Sex, age, and regional differences in L-type calcium current are important determinants of arrhythmia phenotype in rabbit hearts with drug-induced long QT type 2.
Sims C, Reisenweber S, Viswanathan PC, Choi B-R, Walker WH, Salama G
Circ Res 2008 May 9 102(9):e86-100.
Sex differences in cardiac electrical and mechanical properties have been the subject of intense clinical and basic science studies and have been shown to underlie sex differences in responses to pharmacological agents and arrhythmia susceptibility. More precisely, women have longer QT intervals than men as recorded by cardiac electrograms (EKG) and have a higher risk of polymorphic ventricular arrhythmias, called Torsade de Pointes (TdP) in both drug-acquired and hereditary forms of the long QT syndrome type 2 (LQT2). Congenital forms of LQT2 are due to mutations of HERG, resulting in a loss of function of the K+ current, IKr (which inhibits cardiac repolarization) and to a greater susceptibility to TdP. In the acquired form of LQT2, TdP results from the administration of a drug that inhibits IKr resulting in prolonged action potential durations (APDs) and the firing of premature depolarizing spikes during the plateau phase of the AP, or early afterdepolarizations (EADs).
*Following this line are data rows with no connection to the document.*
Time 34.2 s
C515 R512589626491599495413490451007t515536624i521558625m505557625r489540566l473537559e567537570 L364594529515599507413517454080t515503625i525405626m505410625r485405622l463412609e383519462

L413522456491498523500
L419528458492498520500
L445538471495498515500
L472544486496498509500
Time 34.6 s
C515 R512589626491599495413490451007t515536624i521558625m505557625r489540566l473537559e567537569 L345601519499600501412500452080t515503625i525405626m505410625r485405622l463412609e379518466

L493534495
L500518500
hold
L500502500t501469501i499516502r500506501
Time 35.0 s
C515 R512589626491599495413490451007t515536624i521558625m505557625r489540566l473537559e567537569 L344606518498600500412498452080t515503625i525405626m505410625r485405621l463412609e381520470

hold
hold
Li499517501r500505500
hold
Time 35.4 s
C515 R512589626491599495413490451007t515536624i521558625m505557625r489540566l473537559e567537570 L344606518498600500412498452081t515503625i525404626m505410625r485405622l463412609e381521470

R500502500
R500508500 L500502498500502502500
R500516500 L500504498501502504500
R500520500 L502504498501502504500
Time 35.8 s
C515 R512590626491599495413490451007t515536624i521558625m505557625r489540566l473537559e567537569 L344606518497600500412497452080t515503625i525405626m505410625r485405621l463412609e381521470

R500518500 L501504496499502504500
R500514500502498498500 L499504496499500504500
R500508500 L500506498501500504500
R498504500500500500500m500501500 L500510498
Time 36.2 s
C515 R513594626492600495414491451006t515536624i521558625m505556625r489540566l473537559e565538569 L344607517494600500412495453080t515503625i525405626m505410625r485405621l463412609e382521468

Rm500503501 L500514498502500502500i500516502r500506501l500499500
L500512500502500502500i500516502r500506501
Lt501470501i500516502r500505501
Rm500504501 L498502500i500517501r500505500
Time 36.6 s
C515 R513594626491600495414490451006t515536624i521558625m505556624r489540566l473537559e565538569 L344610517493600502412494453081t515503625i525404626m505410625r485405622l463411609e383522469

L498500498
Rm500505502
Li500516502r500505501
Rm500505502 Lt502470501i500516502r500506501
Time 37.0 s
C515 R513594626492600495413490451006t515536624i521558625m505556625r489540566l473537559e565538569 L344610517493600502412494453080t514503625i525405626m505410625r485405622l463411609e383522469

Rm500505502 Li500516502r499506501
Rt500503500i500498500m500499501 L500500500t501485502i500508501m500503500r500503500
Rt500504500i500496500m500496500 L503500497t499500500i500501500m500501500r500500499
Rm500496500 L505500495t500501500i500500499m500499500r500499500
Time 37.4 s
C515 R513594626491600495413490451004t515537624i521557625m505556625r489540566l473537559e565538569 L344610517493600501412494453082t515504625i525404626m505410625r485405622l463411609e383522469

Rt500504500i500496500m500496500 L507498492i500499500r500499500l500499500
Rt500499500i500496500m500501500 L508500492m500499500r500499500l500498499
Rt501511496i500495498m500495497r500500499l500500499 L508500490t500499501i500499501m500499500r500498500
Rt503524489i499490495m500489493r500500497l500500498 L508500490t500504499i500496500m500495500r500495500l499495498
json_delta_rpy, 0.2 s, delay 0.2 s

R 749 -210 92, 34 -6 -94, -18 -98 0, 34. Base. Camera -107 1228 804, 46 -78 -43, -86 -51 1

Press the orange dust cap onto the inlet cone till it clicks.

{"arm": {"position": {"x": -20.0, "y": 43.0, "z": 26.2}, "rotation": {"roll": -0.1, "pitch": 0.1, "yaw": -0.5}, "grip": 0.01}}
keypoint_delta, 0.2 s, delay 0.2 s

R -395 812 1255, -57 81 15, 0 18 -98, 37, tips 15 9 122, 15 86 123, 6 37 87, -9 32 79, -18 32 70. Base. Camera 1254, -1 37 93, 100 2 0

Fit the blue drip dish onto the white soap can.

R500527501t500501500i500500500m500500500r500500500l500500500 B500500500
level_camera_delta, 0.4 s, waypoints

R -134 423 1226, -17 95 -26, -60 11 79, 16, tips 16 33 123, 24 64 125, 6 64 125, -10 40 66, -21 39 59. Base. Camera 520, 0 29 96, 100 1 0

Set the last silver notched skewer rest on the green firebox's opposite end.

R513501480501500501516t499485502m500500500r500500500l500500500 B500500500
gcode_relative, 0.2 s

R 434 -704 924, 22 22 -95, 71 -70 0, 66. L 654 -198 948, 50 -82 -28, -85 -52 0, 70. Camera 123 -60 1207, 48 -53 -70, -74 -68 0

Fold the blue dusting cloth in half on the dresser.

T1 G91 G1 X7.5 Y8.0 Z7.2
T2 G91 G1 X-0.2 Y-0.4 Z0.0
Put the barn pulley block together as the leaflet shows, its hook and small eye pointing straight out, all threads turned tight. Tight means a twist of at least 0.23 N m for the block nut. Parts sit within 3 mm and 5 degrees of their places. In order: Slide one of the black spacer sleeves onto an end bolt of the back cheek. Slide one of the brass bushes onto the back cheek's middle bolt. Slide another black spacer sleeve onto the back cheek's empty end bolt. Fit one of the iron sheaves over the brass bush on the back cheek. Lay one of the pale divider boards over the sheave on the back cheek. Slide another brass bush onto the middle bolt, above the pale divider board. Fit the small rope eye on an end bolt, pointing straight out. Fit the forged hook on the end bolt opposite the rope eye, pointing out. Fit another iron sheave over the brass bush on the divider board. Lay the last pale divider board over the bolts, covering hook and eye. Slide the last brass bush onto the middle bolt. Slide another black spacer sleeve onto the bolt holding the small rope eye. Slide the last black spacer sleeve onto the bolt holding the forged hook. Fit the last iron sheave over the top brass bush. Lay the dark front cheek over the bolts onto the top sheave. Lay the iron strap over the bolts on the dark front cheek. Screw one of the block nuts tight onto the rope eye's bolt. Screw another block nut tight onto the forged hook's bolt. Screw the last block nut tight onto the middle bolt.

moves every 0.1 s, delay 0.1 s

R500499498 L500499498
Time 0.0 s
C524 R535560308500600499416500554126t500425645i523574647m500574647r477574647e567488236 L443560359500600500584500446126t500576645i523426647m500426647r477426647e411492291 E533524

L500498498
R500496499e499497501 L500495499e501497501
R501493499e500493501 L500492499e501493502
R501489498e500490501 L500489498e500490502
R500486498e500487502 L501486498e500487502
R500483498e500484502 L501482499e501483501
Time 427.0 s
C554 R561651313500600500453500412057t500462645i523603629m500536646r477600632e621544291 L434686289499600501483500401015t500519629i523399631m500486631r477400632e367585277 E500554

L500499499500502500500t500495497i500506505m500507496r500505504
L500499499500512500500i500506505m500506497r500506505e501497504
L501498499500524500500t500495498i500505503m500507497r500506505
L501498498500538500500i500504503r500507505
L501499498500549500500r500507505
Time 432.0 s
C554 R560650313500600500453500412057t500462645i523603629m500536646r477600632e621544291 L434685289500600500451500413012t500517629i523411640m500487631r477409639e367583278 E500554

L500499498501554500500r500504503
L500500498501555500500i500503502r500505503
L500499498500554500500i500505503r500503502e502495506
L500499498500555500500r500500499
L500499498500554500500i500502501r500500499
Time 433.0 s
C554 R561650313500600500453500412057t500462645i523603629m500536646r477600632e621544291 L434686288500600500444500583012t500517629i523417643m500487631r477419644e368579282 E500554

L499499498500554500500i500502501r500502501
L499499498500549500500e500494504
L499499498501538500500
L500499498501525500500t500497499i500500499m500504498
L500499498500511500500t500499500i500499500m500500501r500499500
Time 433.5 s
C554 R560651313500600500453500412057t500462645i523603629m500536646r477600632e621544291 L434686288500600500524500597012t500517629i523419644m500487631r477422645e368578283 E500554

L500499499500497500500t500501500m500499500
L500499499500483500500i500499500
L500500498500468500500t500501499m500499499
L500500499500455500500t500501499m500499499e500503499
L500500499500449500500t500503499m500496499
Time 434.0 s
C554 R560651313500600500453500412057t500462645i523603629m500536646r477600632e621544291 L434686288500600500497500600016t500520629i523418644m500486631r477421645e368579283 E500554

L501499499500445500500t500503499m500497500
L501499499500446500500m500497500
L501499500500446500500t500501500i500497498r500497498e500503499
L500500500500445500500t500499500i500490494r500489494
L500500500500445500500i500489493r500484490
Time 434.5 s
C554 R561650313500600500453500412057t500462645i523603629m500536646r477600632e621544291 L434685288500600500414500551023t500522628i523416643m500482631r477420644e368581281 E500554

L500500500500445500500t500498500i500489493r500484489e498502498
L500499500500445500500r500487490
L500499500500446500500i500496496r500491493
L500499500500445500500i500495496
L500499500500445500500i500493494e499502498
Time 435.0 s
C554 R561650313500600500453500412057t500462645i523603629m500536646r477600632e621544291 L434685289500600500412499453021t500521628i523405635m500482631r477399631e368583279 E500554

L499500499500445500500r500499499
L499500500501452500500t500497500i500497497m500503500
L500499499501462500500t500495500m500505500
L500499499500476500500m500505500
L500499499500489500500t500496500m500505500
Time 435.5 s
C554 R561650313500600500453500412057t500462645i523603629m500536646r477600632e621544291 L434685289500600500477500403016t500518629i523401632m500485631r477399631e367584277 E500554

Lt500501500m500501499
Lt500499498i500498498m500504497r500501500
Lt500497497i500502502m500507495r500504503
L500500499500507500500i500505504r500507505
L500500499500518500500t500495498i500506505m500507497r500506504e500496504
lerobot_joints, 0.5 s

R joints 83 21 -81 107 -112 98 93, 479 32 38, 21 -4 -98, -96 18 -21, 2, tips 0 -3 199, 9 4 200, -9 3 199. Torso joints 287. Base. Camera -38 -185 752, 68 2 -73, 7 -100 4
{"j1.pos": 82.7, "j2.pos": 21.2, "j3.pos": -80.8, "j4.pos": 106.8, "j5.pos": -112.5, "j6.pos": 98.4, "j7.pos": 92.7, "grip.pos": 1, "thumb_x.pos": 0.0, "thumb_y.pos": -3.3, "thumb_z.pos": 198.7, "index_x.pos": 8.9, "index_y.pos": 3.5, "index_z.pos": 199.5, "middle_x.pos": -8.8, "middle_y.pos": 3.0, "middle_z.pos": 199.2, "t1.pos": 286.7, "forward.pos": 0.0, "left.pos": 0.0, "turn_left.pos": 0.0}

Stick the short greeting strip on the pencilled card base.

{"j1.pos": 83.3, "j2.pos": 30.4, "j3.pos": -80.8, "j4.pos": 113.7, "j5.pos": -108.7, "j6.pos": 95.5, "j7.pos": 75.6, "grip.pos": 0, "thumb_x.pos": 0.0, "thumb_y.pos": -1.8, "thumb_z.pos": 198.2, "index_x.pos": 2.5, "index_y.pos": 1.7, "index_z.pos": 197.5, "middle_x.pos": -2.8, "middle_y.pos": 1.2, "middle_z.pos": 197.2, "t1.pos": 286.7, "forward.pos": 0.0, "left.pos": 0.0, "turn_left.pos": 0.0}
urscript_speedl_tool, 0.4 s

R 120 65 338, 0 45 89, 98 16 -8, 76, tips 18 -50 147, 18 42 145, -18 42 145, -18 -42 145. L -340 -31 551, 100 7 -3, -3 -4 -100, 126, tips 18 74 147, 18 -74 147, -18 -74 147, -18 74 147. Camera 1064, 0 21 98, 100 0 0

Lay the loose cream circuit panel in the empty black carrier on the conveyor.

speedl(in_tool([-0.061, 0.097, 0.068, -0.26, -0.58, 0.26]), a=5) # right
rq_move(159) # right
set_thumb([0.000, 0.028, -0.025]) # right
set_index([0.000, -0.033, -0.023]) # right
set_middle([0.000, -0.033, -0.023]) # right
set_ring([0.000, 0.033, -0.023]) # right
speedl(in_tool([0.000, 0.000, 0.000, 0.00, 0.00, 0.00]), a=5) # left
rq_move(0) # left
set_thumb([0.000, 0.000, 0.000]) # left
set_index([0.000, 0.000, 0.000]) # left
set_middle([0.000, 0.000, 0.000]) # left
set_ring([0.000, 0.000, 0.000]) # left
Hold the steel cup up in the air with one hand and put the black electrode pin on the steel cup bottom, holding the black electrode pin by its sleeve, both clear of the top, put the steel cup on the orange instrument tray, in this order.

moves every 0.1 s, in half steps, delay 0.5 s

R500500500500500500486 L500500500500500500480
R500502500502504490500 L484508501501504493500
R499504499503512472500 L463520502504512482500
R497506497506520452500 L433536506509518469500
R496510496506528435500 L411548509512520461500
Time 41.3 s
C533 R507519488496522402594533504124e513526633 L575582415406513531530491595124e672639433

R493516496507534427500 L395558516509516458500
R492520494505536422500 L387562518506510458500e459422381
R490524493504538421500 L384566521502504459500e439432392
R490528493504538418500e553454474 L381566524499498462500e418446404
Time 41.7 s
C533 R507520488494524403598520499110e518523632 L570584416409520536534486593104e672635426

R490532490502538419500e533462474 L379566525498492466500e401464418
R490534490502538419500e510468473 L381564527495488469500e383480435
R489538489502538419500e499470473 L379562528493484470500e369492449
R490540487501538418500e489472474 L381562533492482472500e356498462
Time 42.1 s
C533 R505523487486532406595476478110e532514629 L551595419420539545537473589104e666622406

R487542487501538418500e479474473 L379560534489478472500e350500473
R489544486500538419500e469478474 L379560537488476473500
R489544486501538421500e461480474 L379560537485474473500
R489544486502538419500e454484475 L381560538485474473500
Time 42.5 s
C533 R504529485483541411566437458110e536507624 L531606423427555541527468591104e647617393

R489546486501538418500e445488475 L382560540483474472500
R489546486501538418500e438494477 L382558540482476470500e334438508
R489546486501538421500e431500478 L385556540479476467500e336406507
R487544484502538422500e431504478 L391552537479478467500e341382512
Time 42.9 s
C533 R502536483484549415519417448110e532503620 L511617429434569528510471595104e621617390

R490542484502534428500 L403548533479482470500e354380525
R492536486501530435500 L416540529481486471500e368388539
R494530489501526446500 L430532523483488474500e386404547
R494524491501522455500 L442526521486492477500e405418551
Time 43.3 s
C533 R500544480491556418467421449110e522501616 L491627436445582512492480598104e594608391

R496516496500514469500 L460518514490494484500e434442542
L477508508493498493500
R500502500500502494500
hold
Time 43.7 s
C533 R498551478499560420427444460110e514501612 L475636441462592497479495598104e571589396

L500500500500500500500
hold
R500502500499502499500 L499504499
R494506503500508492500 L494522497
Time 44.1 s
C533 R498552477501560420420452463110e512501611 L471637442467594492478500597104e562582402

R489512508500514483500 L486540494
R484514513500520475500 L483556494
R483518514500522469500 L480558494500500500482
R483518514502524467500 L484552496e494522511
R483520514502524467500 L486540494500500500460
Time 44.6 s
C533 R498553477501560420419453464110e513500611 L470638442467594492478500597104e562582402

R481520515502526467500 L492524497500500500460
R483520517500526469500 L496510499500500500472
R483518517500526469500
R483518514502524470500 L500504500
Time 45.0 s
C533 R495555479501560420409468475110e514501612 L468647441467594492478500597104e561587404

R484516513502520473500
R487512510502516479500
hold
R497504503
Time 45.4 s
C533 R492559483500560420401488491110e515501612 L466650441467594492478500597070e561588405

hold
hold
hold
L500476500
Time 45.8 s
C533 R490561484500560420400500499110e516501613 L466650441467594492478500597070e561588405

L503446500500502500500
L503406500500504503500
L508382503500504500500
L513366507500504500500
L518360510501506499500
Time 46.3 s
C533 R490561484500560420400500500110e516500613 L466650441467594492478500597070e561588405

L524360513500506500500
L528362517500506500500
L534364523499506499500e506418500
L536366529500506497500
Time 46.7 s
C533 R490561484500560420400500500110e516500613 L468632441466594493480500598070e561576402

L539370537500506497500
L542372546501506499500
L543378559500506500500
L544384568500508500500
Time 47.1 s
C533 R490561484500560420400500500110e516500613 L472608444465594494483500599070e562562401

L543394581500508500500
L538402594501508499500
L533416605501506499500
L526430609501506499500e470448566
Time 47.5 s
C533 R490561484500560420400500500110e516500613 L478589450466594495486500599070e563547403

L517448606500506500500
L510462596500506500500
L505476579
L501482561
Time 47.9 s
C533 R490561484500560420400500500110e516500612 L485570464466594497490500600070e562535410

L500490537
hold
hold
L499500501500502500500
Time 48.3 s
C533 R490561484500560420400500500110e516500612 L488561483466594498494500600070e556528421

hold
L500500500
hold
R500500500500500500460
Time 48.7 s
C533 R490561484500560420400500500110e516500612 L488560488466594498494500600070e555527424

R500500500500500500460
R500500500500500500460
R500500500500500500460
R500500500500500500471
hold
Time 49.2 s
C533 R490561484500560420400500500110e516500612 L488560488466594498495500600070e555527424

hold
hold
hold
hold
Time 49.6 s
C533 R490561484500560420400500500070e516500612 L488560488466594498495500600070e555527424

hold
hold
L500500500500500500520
The current consensus is that women have a reduced ‘repolarization reserve’ caused by lower levels of K+ channel expression and reduced IKr compared to men.Sims et al., discovered that in adult rabbits, the L-type Ca2+ current is larger in females than males at the base of the heart whereas these differences are reversed in adolescent animals. Based on experimental and mathematical modeling, they showed that the higher levels of Ca2+ current promoted early afterdepolarizations and TdP. Moreover, in adolescents (men and rabbits) before the surge of sex hormones the vulnerability to TdP is reversed with males being more susceptible to lethal arrhythmias than females, even though the young female heart has longer QT and APD. Optical mapping of electrical activity revealed that arrhythmias are initiated at the base of the heart where the Ca2+ current is elevated. The work strongly suggests that differences in K+ channel function alone do not explain sex differences in arrhythmia risk and that sex differences in Ca2+ current influence the action potential duration, cellular Ca2+ overload, the incidence of EADs and the onset of arrhythmias.